Choosing the Right IA Partner for Wealth Management and Fund Operations
Domain Expertise Requirements
Generic automation vendors rarely understand instrument types, fund structures, or investor reporting nuances. Look for partners with:
- Capital markets and fund operations experience — not just generic IT automation
- A track record with wealth managers, asset managers, or fund administrators — verify client references in your sector
- Demonstrated understanding of regulatory frameworks — SEC reporting, AIFMD, and AML/KYC compliance workflows
Security and Compliance Certifications
Financial data handling demands rigorous security standards:
- SOC 2 Type 2 certification — sustained operational discipline validated over 6-12 months
- ISO 27001 — comprehensive information security management controls
- Industry-specific compliance frameworks — GDPR, HIPAA (for health savings accounts), SOX
Integration Capability and Flexibility
Wealth tech stacks vary enormously. A capable partner connects IA solutions to your existing infrastructure — not around it:
- Existing PMS and OMS platforms
- Custodian APIs and SFTP feeds
- Reporting platforms and client portals
- CRM and document management systems — without requiring full-stack replacement
Hexaview's Position
With over 10 years working directly in capital markets and wealth management, Hexaview builds IA solutions that connect to custodian APIs, PMS platforms, and fund admin workflows out of the box — not as afterthoughts. That depth is reflected in how the market recognizes the firm:
- WealthTech 100 (2023) — acknowledging innovation in wealth management technology
- SOC 2 Type 2 certification — demonstrating sustained security and operational discipline
- Deloitte Technology Fast 50 (India) — validating rapid growth and market traction
- Serving clients including LPL Financial and Addepar — with proven delivery in wealth management environments
Hexaview's multi-custodian data integration work demonstrates the ability to consolidate disconnected data sources (LPL, Fidelity, Schwab, ORION, eMoney) into unified, automated pipelines—addressing the exact fragmentation challenges wealth managers and fund admins face daily.
Frequently Asked Questions
What is intelligent process automation in financial services?
Intelligent process automation (IPA) combines RPA, AI, and machine learning to automate both rules-based and judgment-intensive financial workflows. Unlike basic automation, IPA handles exceptions, learns from data patterns, and adapts over time, making it suitable for complex tasks like risk scoring, fraud detection, and compliance monitoring.

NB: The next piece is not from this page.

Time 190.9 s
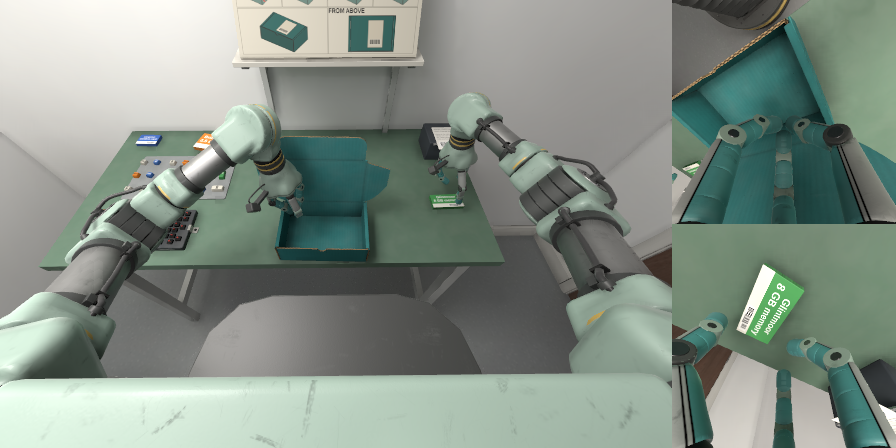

How is RPA used in financial services?
RPA automates high-volume, repetitive tasks including data entry and reconciliation, transaction processing, report generation, customer onboarding, and compliance document handling. 74% of financial services firms are currently implementing RPA, with organizations expecting an average 31% cost reduction over the next three years.
Is RPA still relevant in financial services?

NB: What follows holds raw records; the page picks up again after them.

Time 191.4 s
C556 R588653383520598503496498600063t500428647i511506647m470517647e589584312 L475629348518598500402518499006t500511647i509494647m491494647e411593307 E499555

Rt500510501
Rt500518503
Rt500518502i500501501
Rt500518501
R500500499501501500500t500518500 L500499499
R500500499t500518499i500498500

Yes—RPA remains the foundational layer of automation in financial services. Most firms now layer AI and ML on top of RPA to handle more complex, exception-heavy workflows. This combination — intelligent automation — is the natural evolution, with the market projected to grow from $685.7 million in 2022 to $8.79 billion by 2030.
What is the future of intelligent automation in financial services?

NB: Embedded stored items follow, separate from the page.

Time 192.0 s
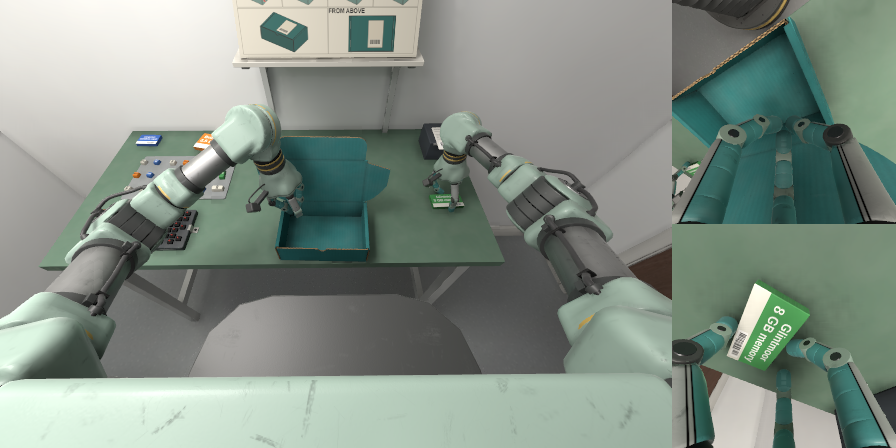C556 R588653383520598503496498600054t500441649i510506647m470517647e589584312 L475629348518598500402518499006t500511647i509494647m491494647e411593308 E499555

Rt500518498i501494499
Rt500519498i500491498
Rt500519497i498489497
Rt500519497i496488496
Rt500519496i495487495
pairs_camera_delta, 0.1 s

The near-term roadmap includes agentic AI for autonomous portfolio decisions, real-time compliance monitoring, and end-to-end straight-through processing (STP). 92% of implementers are already pursuing or planning full end-to-end automation, with AI Copilots set to reshape how relationship managers work.
What are the top RPA software tools for financial services?
Commonly used platforms include UiPath, Automation Anywhere, Blue Prism, and Microsoft Power Automate — Automation Anywhere earned its seventh consecutive Leader ranking in the 2025 Gartner Magic Quadrant for RPA. The right choice depends on your custodian APIs, PMS/OMS compatibility, and compliance requirements.